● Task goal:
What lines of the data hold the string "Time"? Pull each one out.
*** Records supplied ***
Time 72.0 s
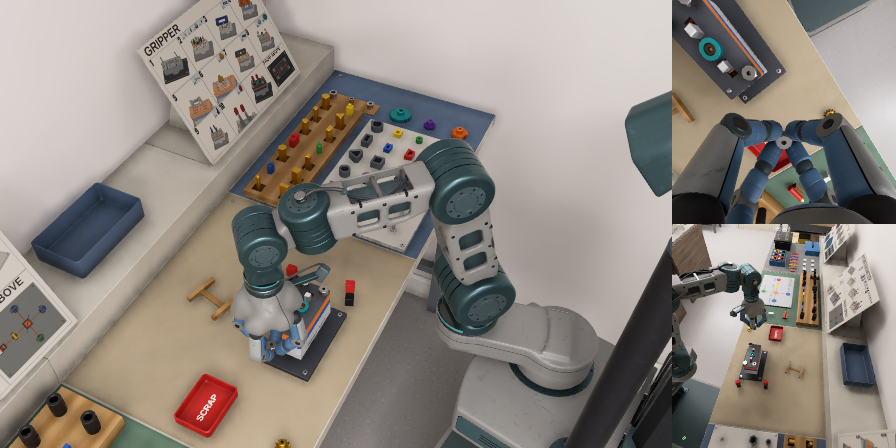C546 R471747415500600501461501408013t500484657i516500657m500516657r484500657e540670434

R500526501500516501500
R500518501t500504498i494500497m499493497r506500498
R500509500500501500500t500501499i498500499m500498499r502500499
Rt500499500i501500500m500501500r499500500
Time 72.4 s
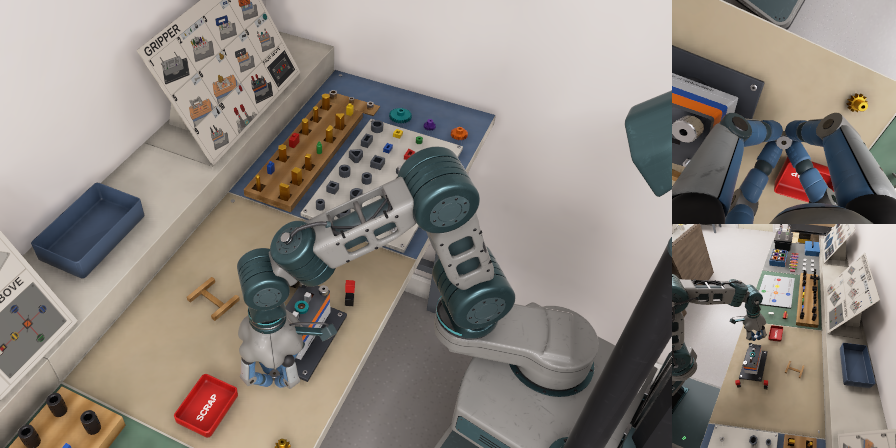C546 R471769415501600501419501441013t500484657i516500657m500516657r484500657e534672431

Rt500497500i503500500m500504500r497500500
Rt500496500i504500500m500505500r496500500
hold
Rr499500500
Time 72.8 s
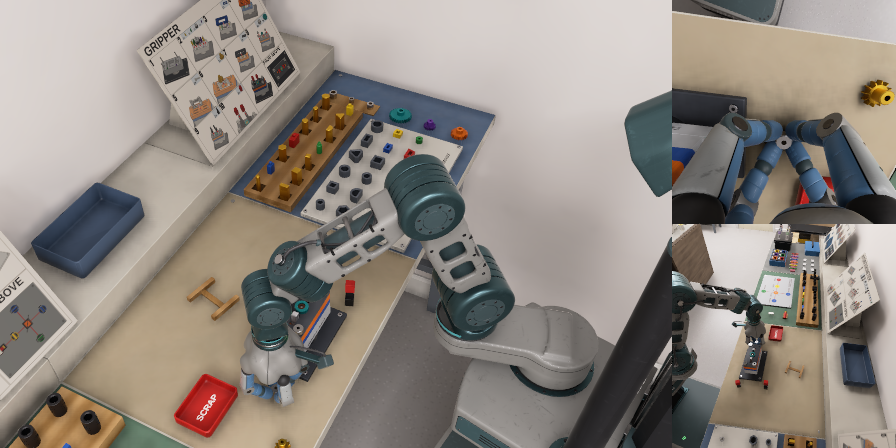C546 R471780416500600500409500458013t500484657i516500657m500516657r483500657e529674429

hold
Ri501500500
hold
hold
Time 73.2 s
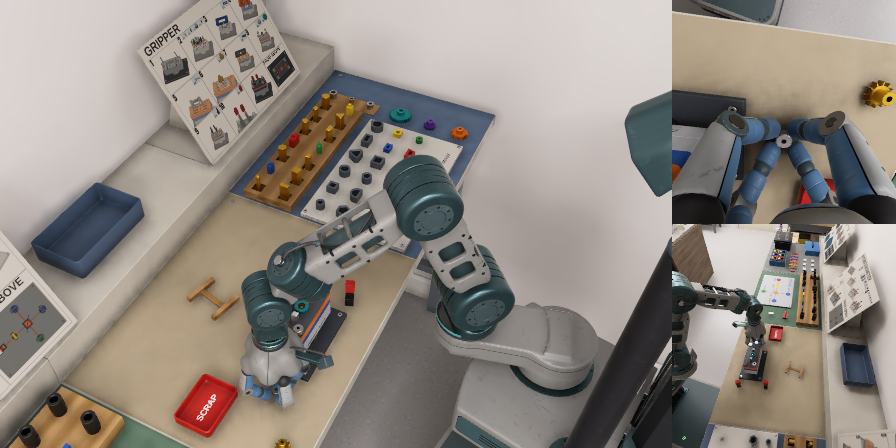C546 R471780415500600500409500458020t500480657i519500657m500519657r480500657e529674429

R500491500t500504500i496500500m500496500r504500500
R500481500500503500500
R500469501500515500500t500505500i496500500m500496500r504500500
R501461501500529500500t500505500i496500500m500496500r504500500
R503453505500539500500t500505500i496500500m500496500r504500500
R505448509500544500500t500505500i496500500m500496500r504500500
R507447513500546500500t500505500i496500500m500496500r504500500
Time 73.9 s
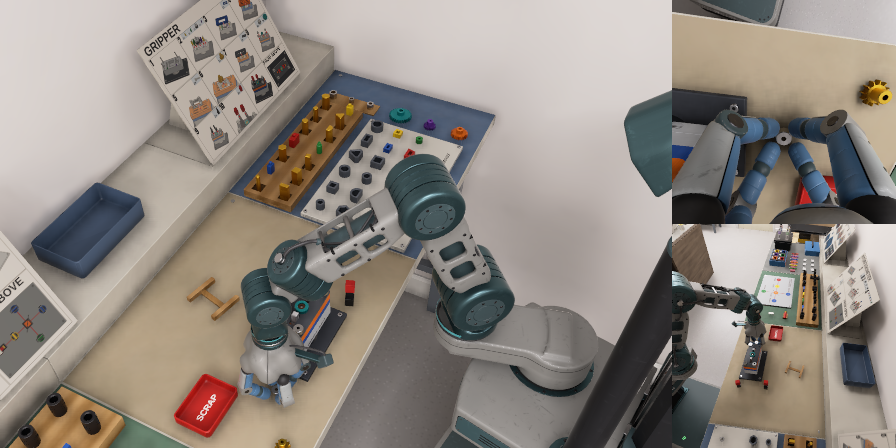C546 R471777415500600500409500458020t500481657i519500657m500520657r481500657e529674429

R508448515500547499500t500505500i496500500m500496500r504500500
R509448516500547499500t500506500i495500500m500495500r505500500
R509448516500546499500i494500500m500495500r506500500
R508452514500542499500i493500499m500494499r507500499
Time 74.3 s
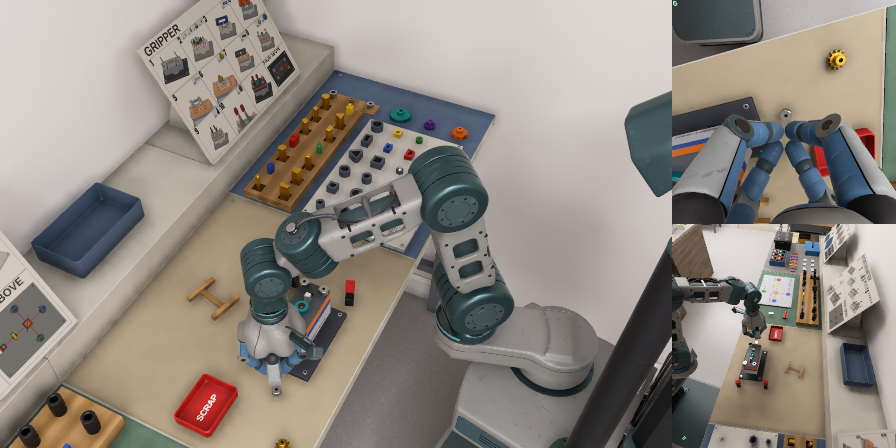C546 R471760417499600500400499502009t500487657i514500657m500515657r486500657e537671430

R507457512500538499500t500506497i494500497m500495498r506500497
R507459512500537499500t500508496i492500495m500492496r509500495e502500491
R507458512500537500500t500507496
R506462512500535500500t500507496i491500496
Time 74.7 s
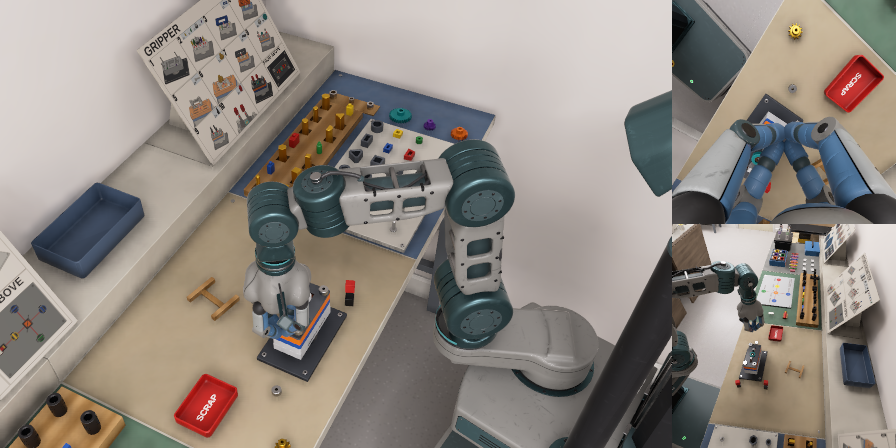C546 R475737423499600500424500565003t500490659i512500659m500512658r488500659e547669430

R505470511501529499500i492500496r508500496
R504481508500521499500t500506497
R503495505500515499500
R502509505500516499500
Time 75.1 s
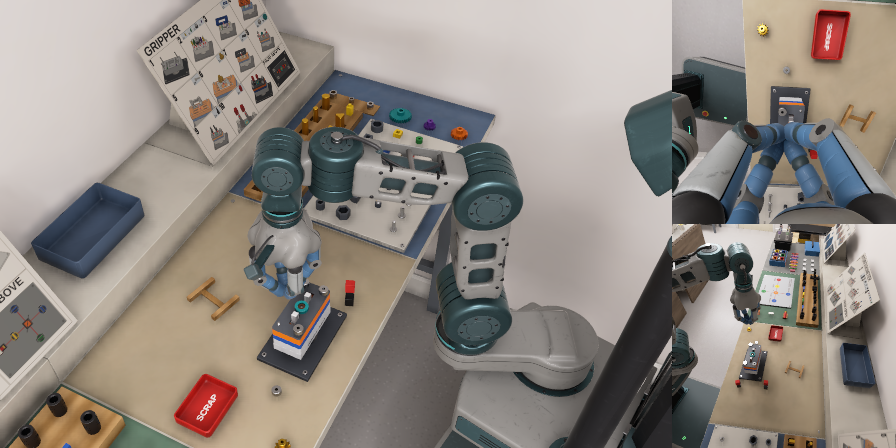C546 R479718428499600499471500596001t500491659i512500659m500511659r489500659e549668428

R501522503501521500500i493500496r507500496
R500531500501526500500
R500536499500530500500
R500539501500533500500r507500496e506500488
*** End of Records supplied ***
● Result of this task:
Time 72.0 s
Time 72.4 s
Time 72.8 s
Time 73.2 s
Time 73.9 s
Time 74.3 s
Time 74.7 s
Time 75.1 s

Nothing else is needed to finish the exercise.